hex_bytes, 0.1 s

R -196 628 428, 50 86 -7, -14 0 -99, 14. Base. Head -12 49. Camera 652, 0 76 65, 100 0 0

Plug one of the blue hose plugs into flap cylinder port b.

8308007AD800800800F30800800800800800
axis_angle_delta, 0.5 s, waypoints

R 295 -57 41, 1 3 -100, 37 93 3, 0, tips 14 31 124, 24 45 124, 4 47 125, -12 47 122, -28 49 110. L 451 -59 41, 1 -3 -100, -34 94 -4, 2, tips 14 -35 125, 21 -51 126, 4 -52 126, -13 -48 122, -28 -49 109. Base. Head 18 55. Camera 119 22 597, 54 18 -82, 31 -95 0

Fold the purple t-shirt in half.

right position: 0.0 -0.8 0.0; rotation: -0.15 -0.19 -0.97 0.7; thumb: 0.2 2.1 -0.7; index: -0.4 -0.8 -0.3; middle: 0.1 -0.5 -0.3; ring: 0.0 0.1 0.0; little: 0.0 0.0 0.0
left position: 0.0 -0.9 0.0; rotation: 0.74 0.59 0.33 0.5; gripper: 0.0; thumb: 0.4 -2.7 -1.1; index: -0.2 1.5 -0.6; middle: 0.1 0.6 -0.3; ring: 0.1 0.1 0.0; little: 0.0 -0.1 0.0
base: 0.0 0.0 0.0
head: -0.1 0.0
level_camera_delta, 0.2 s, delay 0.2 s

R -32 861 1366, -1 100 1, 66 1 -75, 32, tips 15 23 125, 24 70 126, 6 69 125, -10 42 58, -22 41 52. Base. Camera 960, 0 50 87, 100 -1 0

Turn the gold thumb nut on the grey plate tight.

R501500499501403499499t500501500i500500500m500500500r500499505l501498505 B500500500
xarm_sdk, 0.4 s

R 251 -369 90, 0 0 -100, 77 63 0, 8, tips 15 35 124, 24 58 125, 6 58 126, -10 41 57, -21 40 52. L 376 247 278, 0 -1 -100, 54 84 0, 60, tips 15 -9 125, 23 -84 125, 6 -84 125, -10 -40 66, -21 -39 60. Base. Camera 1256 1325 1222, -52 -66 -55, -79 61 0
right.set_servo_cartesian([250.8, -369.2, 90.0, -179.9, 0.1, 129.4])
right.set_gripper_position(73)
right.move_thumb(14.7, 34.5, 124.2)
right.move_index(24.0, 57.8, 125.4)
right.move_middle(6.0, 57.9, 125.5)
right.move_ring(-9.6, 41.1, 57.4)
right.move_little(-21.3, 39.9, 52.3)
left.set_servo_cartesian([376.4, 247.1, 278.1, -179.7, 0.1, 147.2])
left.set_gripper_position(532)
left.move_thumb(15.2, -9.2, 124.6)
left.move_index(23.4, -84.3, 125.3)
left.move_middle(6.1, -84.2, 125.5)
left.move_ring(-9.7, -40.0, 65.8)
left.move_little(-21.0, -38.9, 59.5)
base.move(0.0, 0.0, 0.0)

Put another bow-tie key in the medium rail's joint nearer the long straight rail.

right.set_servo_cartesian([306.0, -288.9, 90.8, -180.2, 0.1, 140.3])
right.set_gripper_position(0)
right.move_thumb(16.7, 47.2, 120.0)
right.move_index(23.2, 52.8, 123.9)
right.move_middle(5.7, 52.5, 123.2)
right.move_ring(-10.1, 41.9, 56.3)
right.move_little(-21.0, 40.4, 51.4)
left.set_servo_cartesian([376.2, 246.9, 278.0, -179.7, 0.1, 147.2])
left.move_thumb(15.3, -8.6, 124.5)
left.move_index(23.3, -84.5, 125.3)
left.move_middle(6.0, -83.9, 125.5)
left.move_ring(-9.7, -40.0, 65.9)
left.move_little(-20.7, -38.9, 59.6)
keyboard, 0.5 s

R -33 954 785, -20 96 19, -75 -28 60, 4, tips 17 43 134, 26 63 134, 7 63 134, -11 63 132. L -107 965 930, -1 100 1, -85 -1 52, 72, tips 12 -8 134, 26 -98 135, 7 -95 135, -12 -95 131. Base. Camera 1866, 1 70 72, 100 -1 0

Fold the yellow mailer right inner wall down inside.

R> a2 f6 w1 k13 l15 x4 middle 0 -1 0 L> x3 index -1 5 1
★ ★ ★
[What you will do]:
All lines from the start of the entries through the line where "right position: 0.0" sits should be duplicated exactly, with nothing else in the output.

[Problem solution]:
hex_bytes, 0.1 s

R -196 628 428, 50 86 -7, -14 0 -99, 14. Base. Head -12 49. Camera 652, 0 76 65, 100 0 0

Plug one of the blue hose plugs into flap cylinder port b.

8308007AD800800800F30800800800800800
axis_angle_delta, 0.5 s, waypoints

R 295 -57 41, 1 3 -100, 37 93 3, 0, tips 14 31 124, 24 45 124, 4 47 125, -12 47 122, -28 49 110. L 451 -59 41, 1 -3 -100, -34 94 -4, 2, tips 14 -35 125, 21 -51 126, 4 -52 126, -13 -48 122, -28 -49 109. Base. Head 18 55. Camera 119 22 597, 54 18 -82, 31 -95 0

Fold the purple t-shirt in half.

right position: 0.0 -0.8 0.0; rotation: -0.15 -0.19 -0.97 0.7; thumb: 0.2 2.1 -0.7; index: -0.4 -0.8 -0.3; middle: 0.1 -0.5 -0.3; ring: 0.0 0.1 0.0; little: 0.0 0.0 0.0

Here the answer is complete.